Commodities | Jun 05 2006
By Greg Peel
SB Citigroup suggests the big copper miners are currently in a strong bargaining position with respect to the next round of 6-monthly contract treatment and refining charges (TC/RC) negotiation with the smelters. Smelter concentrate stocks have declined and supply has been disrupted by operational difficulties and strike action.
For various reasons, stoppages have occurred recently in Mexico, Zambia, Indonesia and Chile. As these mines are struggling to perform, Citigroup notes BHP Billiton (BHP) has taken the opportunity to push for a change in TC/RC charges.
Under a longstanding arrangement, copper smelters have enjoyed a "price participation" (PP) element to their charge of 10% of the difference between US90c/lb and the prevailing spot price. As the spot price is currently around US$3.50/lb, the smelters have been enjoying a windfall that sees the PP component more valuable than the TC/RC charge itself.
Citigroup notes the PP component can be higher than the charges themselves.

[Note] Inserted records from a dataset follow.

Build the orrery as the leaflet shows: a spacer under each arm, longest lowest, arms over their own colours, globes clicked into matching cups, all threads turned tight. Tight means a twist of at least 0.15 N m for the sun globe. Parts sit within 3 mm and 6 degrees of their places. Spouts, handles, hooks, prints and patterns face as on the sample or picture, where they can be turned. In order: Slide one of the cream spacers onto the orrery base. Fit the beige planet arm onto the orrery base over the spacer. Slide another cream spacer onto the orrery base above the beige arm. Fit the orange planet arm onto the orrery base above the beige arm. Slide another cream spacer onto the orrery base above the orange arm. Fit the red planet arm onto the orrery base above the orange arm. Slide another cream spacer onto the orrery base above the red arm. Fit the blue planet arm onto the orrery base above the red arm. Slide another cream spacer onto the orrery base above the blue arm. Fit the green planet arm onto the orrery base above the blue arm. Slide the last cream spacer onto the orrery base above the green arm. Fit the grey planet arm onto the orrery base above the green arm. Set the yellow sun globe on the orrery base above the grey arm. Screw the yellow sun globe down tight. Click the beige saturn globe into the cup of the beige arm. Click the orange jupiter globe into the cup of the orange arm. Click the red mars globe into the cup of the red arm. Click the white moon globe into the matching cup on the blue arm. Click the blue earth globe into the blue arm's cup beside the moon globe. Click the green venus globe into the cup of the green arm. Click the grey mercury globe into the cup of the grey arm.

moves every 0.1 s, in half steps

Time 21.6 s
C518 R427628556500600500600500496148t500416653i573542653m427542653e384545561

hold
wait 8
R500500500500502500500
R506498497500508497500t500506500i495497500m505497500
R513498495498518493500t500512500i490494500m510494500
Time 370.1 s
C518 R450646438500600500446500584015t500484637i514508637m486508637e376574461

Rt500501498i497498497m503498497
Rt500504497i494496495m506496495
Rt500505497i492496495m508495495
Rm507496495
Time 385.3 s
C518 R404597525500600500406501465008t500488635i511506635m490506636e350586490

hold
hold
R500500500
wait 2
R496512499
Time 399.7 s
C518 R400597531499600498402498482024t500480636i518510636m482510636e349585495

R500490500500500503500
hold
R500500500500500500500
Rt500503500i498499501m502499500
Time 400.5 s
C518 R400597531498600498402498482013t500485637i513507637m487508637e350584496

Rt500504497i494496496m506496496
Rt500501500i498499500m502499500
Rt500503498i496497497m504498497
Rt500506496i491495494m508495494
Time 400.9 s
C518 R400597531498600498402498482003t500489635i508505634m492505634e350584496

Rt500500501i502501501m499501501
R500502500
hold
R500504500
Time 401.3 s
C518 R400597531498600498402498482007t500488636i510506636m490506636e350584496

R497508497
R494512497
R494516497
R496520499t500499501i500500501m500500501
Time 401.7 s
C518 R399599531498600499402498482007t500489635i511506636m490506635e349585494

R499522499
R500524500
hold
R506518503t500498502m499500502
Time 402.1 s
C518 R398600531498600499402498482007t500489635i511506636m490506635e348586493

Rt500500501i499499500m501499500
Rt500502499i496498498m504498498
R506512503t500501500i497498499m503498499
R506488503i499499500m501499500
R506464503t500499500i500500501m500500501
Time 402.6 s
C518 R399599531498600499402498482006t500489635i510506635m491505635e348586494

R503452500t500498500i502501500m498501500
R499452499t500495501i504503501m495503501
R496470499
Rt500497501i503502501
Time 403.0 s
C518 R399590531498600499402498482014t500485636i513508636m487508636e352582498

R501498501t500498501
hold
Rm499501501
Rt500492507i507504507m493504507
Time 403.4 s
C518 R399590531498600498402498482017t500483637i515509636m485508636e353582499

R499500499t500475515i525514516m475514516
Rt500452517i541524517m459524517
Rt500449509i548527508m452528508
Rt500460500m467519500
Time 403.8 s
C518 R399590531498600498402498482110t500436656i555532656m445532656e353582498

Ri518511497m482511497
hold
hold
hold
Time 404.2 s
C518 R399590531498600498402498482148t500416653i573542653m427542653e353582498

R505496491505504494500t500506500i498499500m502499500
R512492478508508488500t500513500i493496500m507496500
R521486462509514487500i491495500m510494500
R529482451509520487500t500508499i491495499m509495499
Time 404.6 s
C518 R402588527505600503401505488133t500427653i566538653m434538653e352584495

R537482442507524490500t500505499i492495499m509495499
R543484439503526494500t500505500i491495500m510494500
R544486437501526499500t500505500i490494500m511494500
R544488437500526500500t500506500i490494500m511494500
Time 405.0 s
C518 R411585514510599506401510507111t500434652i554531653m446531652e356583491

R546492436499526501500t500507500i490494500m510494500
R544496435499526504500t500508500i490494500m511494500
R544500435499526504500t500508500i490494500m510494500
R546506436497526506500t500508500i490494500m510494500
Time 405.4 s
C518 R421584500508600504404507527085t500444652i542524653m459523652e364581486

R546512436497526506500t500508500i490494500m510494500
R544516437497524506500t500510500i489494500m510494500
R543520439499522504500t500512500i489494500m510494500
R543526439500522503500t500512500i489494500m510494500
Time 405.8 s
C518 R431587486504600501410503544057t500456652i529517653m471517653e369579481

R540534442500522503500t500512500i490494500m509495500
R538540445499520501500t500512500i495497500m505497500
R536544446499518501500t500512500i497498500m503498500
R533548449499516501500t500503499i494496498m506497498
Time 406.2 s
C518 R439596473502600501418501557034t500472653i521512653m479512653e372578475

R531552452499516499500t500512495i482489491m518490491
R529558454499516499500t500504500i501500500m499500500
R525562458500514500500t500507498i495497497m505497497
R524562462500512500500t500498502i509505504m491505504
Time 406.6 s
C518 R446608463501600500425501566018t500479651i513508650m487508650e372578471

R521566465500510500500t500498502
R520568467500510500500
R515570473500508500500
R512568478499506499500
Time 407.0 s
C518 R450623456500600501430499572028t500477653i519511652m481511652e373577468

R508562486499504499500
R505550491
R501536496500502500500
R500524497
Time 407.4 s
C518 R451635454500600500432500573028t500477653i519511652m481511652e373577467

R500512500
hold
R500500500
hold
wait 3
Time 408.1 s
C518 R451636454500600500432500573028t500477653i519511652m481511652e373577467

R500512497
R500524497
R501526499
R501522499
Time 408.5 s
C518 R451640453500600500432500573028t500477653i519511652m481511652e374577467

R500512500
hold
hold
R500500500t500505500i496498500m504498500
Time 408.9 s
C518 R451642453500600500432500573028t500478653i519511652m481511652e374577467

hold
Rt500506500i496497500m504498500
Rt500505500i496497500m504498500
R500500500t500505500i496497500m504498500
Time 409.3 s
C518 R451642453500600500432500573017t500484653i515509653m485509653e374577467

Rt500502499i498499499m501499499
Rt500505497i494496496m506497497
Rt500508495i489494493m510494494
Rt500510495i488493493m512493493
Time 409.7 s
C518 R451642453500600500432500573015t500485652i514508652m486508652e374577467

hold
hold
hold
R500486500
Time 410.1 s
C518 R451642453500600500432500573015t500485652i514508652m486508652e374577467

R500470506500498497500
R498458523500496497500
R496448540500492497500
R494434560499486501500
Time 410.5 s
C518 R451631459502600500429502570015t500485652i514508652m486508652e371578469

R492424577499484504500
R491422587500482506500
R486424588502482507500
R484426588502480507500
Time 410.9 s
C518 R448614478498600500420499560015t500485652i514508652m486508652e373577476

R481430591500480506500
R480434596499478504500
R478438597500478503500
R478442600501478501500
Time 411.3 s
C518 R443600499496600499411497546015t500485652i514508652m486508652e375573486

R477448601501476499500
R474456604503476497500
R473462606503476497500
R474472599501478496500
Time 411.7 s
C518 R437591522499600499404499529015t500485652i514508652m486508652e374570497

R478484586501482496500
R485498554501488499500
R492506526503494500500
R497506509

Contract charges were reduced by 16% at the start of the year, but the spot TC/RC charge has fallen to US7.7c/lb or less, Citigroup reports. BHP doesn’t believe further contact reductions will be acceptable to the smelters, so it’s proposing changes to the way the windfall PP is calculated: abolish it, cap it, or raise the US90c/lb level.
Citigroup believes the PP will stay, but feels the smelters will likely have to accept some rise in the level as acknowledgement that costs across the industry have increased significantly.